Ноа выглядит таким грустным, таким перепуганным. Похоже, если бы он мог, то перемотал бы пленку назад, чтобы спиной вперед пробежать по улице, спуститься в подземку, забиться в вагон, возможно, проделать весь обратный путь до аэропорта, а может, и до самой Африки на летящем задом наперед лайнере. Однако он сидит на ступеньках, и я беру его руку в свою, и он позволяет мне держаться за нее. Я изливаю в него с избытком любовь и энергию.

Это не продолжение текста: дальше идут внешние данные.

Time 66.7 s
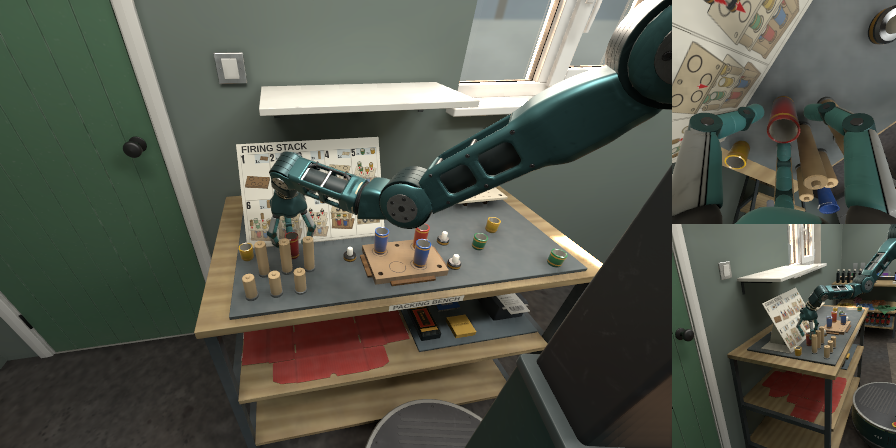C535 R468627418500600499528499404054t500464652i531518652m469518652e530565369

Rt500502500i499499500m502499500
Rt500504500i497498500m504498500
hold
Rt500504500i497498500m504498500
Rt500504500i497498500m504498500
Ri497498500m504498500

Ах, мой внучатый племянник! Как же мы любили друг друга, когда ты был маленьким мальчиком, но, как это часто случается, когда в дело вмешивается время и расстояния, наши отношения испортились. Помню, как он приезжал навесить нас с Хаунди, когда ему было около девятнадцати, и он был полон собой. Меня потрясли произошедшие в нем перемены. Он стал тогда настоящим сыном своей матери — высокомерным и склонным к резким суждениям, он критиковал мои убеждения и смеялся над тем, что мы такие, по его словам, старые хиппи.

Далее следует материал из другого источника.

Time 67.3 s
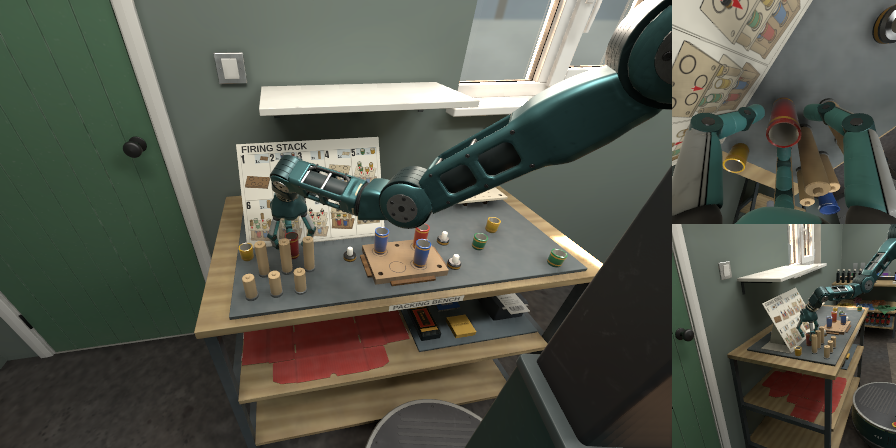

Хуже того, я почувствовала в нем первые смутные намеки на тщеславие, на уверенность в том, что значение имеет лишь видимость; так Венди переделывала наш старый особняк без внимания к его прошлому и к деталям, которые делали этот старый дом прекрасным. «Если тебе что-то не нравится, спрячь это под слоем штукатурки». Это словно стало нашим фамильным девизом.
И высмеивай в других все, чего не понимаешь.
Теперь, может быть, у нас появился шанс. Ясно же, что появление здесь Ноа означает именно это.
— Ну а тогда… что? — спрашивает он. — Что я могу сделать?
— Ты можешь облегчить мне переход на другую сторону, — отвечаю я. — Надеюсь, так ты и поступишь.
— Погоди. Мама знает, насколько ты больна?
— Нет. Никто в семье не знает. Потому что я так и хотела. Сейчас ты здесь, и, надеюсь, останешься со мной на время перехода. Это будет самое доброе, что ты вообще можешь для меня сделать.
— Я не смогу. Я не…
— Тсс. Ты сможешь. Все будет хорошо, — заверяю его я. — Неважно, известно тебе или нет, но ты был послан сюда, и теперь, раз уж оказался здесь, сможешь остаться со мной, пока я не уйду. Это может занять несколько дней, но все равно произойдет быстро. И, милый мой, это пойдет тебе на пользу. Это составляющая жизни, которую тебе нужно познать.
Его красивое лицо выглядит ужасно неуверенным. Мне почти что хочется потянуться и ущипнуть его за щеку, как я делала, когда он был маленьким.
— Но… когда? — мямлит он. — В смысле, как все произойдет?
— Ну, этого мы знать не можем. Я думала, все уже должно было закончиться, но ошиблась. Наверно, нужно было, чтобы сперва ты приехал. Это вселенная тебя послала.
Его плечи поникают. Я закрываю глаза и окружаю его белым сиянием, чтобы простить за то, что он сын своей матери. Он — ребенок, желторотик, из тех, кого Дж. К. Роулинг обозначала как маглов. Неподходящий для нашей задачи, но, возможно, это изменится.
— Ладно, давай начнем с того, что ты отведешь меня в дом, — предлагаю я.
— О’кей, — кивает он, берет меня под руку и умудряется поддерживать во время всего нашего медленного подъема по ступенькам. Забавно, я спустилась по ним совсем одна — медленно, но ведь спустилась же, — однако теперь мне приходится опираться на внучатого племянника. Когда требуется, я останавливаюсь (примерно миллион раз), потому что, возможно, это мой последний взгляд на эту прекрасную сцену, на мою здешнюю жизнь, которую я всем сердцем люблю.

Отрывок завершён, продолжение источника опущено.